I'm stuck on a problem. Basically anywhere you see an anchor in its equivalent sentence list, replace it with its equivalent lemma_id from lemma_ids
. See output below for final output sample for this case.
lemma_ids = [['Mr_bn:00055346n',
'President_bn:00064234n',
'Mr_bn:00055346n',
'speak_bn:00090943v',
'policy_bn:00063330n'],
['genuine_bn:00101997a',
'flaw_bn:00035142n',
'democracy_bn:00021207n',
'EU_bn:00021127n']]
anchors = [['Mr', 'President', 'Mr', 'spoke', 'policy'],
['genuine', 'flaw', 'democracy', 'EU']]
sentences = ['Finally , Mr President , Mr Santer among others spoke of taking a fresh look at institutional policy .',
'This is a genuine flaw in European democracy .']
Output needed
output_need_is= [['Finally , Mr_bn:00055346n President_bn:00064234n , Mr_bn:00055346n Santer among others speak_bn:00090943v of taking a fresh look at institutional policy_bn:00063330n'], ['This is a genuine_bn:00101997a flaw_bn:00035142n in European democracy_bn:00021207n']]

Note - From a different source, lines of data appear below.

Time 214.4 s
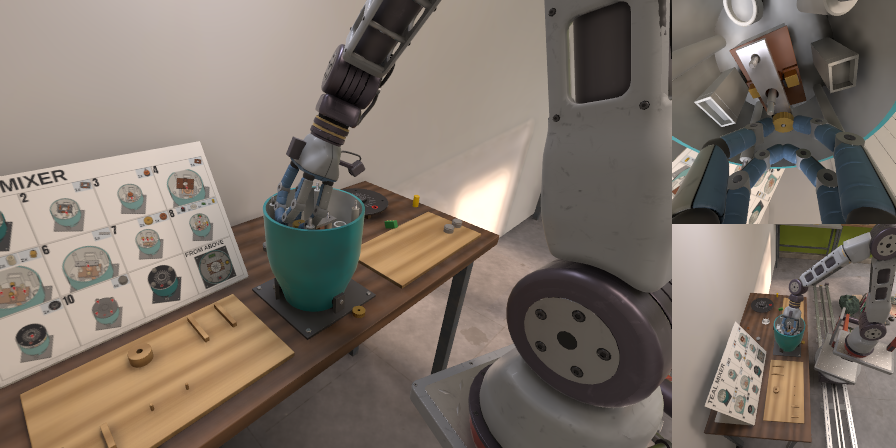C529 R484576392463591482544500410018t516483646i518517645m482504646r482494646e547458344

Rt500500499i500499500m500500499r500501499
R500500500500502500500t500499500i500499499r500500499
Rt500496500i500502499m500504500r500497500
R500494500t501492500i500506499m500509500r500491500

Here is what I have done below, but not good enough to write home about and besides I didn't get the expected result.
def lemma_ize(lemma_ids, anchors, sentences):
new_sentences = []
for sentence_no, sentence in enumerate(sentences):
for anchoritem, item in enumerate(anchors[sentence_no]):
sentence = sentence.replace(item, lemma_ids[sentence_no][anchoritem])

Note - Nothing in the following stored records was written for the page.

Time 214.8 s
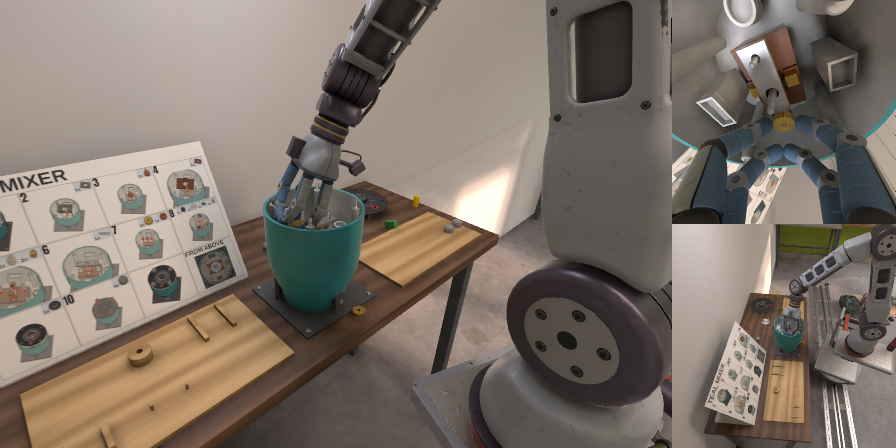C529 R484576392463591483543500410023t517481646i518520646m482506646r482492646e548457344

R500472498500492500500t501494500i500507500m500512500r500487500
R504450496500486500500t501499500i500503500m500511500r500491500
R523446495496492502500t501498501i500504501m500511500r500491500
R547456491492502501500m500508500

new_sentences.append(sentence)
return new_sentences
print(lemma_ize(lemma_ids, anchors, sentences))
Here is the result I have below. Another problem with it is that the first Mr_bn after Finally
should be Mr_bn:00055346n
instead of Mr_bn:00055346n_bn:00055346n
['Finally , Mr_bn:00055346n_bn:00055346n President_bn:00064234n , Mr_bn:00055346n_bn:00055346n Santer among others speak_bn:00090943v of taking a fresh look at institutional policy_bn:00063330n .', 'This is a genuine_bn:00101997a flaw_bn:00035142n in European democracy_bn:00021207n .']
Also what if the lists don't have the same length? I'm not sure I am close to any solution. I need help.